Mary Ducton is soon to be released from prison after serving a 10 year sentence for the murder.

Philippa is an intelligent, somewhat cunning and striking looking young woman with golden hair and high cheek bones, who has aspirations to be a writer.

She is determined to know her real mother – her only true family – even after she finds out the truth of her awful past.

Rather than have a holiday in Europe before beginning her studies at Cambridge, as had been her original plan, she finds a short-let flat in London to live with her mother for a few months so they can get acquainted.

Then there is the story of Norman Scase, father of the child murdered by Mary Ducton. He is a plain, small. methodical man, who has lived an unremarkable life as a bookkeeper. He quits his job once he knows that Mary Ducton is to be released from prison in order to fulfil a promise made to his dying wife that he will kill the woman who murdered their daughter.

The novel explores Philippa’s relationship with her mother as well as her ties to her adopted father and his unhappy second wife. It follows Norman Scase as he carefully and with a steely resolve, plans the murder of Mary Ducton, while also delving into his unhappy childhood as an “ugly” child in Brighton.

The action takes place over about two months in London in the summer.

P.D. James is an unusual crime writer in the sense that while the plot-lines are very strong, she takes detours in the storytelling to focus on small details such as a minor character’s motivation and past history and rich descriptions of buildings and places: the London underground clogged with people, a bad meal eaten by Philippa in a restaurant on Edgeware Road.

In this way she creates a living, breathing world that the reader can disappear into.

The writing is meticulous, beautifully crafted and rich in detail.

A short extract demonstrates P.D. James ability to describe a scene and unsettle the reader.

One day, by accident, before Norman Scase has exacted his revenge on Mary Ducton, he comes across Philippa and her mother, “the murderess” while taking a blind woman he has met to the park:

“It was then that Philippa saw the man. He had come up the sloping path from the lake, a small, spectacled, grey-haired man… His glance fell on her, their eyes met and instinctively, and out of the lazy pleasure of the moment, she smiled at him. The result was extraordinary. He stood transfixed, eyes widened, in what seemed a second of incredulous terror. Then he turned abruptly away…Philippa laughed aloud.

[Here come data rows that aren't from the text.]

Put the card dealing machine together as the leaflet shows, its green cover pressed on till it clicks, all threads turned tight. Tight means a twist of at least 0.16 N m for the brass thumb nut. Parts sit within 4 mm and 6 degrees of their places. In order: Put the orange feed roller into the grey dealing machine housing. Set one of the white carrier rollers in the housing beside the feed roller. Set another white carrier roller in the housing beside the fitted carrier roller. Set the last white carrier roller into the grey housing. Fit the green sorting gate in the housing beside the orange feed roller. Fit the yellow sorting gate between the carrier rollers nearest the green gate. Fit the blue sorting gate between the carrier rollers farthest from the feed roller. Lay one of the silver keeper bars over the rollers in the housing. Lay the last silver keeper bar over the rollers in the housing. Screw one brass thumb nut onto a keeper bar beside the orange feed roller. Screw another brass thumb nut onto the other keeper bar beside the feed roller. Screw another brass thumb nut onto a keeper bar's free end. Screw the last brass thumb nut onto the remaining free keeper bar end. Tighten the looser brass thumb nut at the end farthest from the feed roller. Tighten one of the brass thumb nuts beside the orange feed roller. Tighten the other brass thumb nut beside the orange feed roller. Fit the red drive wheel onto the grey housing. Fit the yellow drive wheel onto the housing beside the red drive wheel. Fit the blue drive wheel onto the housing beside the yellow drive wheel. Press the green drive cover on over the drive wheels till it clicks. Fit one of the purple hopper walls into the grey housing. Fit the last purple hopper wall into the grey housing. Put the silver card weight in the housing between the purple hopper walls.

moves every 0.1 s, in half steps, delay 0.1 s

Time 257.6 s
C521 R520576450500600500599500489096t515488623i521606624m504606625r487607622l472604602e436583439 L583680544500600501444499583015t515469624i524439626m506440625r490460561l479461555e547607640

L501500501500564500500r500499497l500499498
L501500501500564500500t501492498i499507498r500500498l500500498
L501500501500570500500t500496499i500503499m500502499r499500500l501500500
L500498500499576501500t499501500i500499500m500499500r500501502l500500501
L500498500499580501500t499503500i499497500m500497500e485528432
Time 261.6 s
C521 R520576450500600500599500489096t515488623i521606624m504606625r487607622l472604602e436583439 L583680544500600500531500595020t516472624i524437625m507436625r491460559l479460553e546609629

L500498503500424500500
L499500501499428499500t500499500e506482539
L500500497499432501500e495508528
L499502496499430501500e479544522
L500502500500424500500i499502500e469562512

He was a plain, ordinary man, not repulsive and surely not so plain that no woman before had ever spontaneously smiled at him.

The novel is awash with these beautifully observed moments. Journeys on the London Underground. The tourist crowds at Oxford Circus. The stalls at a London market opening in the morning.

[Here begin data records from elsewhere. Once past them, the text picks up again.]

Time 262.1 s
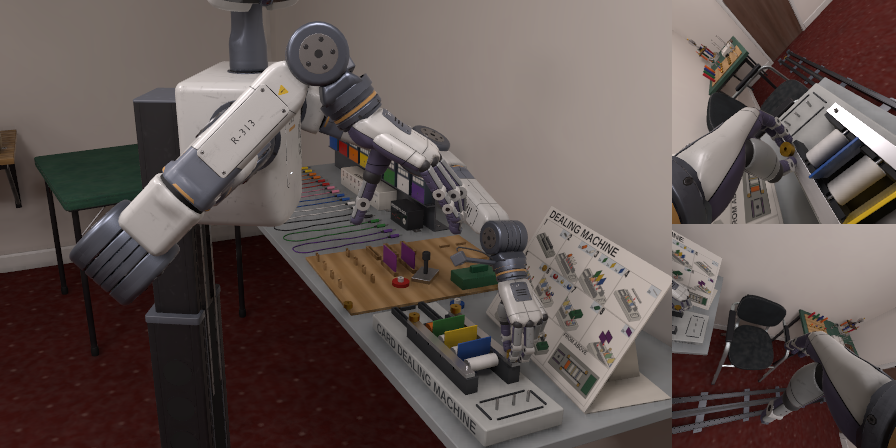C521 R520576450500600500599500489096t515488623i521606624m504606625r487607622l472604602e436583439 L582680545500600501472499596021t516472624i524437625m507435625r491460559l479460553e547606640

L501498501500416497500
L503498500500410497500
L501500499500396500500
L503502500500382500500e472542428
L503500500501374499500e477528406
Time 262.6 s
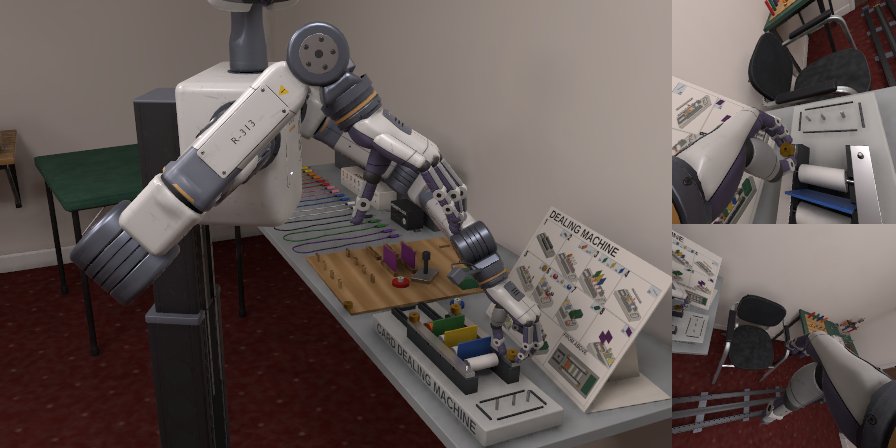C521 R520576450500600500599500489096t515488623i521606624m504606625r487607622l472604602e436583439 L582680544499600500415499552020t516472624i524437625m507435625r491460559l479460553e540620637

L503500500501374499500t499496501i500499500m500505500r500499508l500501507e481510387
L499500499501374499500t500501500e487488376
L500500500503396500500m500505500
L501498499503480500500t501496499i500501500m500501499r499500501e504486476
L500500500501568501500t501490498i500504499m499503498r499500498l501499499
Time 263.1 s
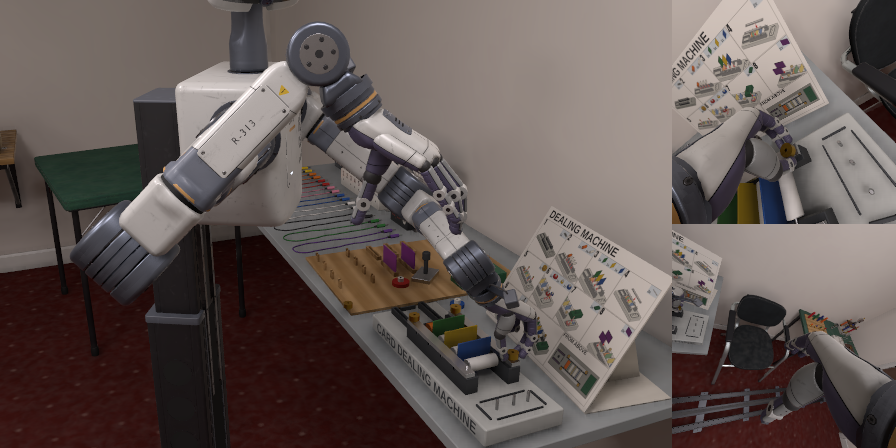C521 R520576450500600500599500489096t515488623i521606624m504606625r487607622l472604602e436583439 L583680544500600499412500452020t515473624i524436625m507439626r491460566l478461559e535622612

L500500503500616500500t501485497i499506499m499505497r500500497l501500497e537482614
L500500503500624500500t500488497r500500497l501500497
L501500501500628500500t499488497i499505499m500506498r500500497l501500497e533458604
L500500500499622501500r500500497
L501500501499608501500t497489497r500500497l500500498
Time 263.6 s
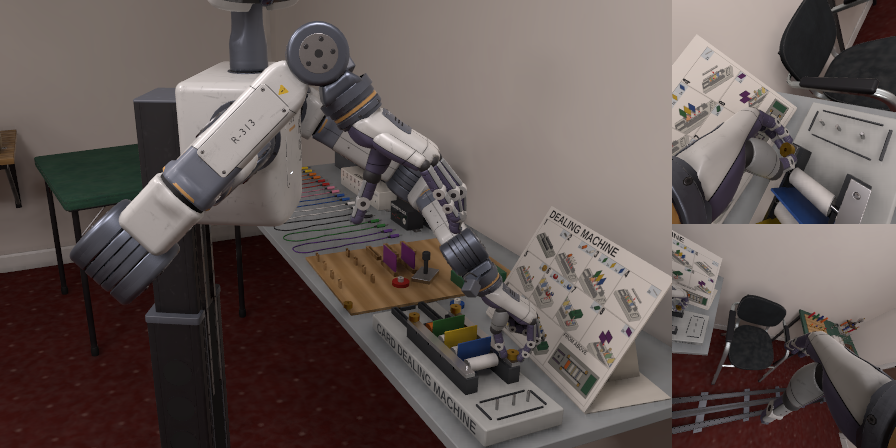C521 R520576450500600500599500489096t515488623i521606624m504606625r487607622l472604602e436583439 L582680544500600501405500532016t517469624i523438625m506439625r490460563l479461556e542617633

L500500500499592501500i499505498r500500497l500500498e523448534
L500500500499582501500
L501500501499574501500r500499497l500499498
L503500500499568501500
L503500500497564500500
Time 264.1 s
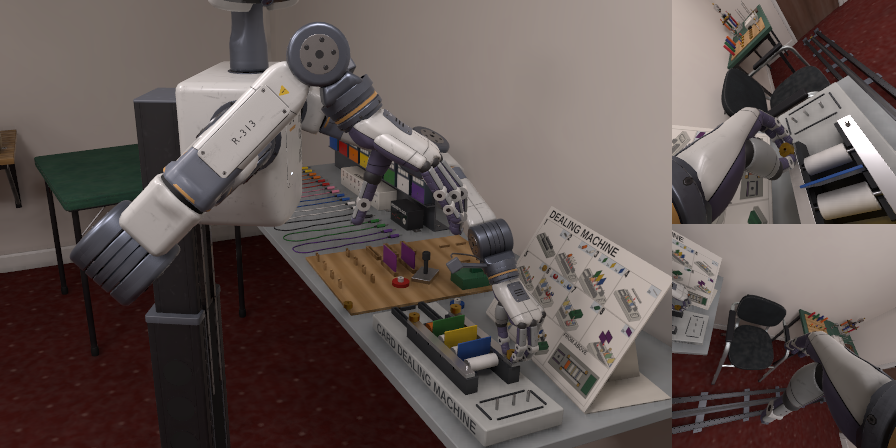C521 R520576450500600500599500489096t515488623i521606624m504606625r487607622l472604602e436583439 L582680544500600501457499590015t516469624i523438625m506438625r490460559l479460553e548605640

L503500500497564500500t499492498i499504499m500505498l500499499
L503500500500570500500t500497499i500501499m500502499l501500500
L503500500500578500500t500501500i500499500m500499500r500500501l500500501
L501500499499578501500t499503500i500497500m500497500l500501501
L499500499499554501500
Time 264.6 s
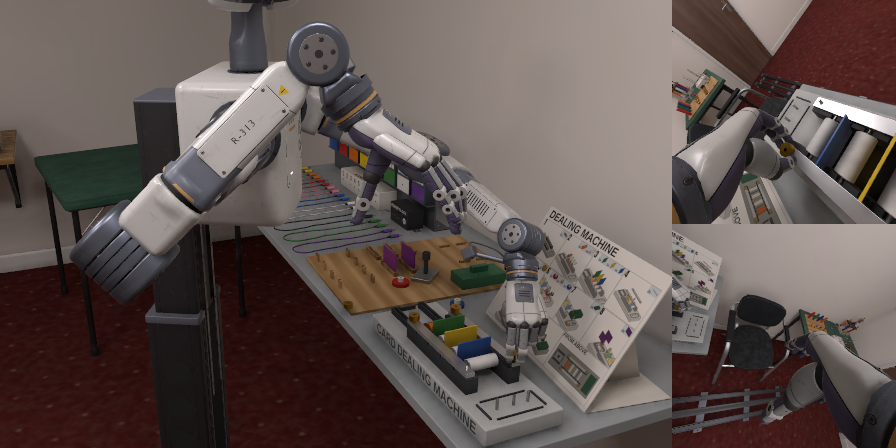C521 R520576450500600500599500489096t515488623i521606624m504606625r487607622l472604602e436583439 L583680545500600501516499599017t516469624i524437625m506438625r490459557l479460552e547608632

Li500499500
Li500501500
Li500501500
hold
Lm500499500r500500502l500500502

I have read a number of interviews with P.D. James, and in them she emphasises the importance of a good plot and story. Often, she says, working out the plot of her novels will take longer than writing them. She also says that she always writes with the reader in mind and so does not wish to disappoint.

And she certainly does not with “Innocent Blood”.

The book, published in 1980 was a huge commercial success and made her a wealthy woman.

She later received a peerage in the House of Lords and became known by the imposing title of the Baroness James of Holland Park.

She has won over a dozen literary awards for her crime fiction, most of which is in the traditional style of the detective novel (her protagonist is an unorthodox detective called Adam Dagleish) and many of her books have been adapted for television – though not Innocent Blood – it would make an exceptional movie.

Despite the success, wealth and title she has obtained, P.D. James reveal herself to be a delightfully down-to-earth women who in one newspaper interview professed her love of discovering things and learning new facts.

She once told a journalist she re-read a book of hers before a lecture (she does not normally re-read her books) only to discover, to her amusement, the murderer wasn’t whom she thought it would be.

If you are looking for an unconventional, exceptionally good crime novel, then “Innocent Blood” should be top of your pile.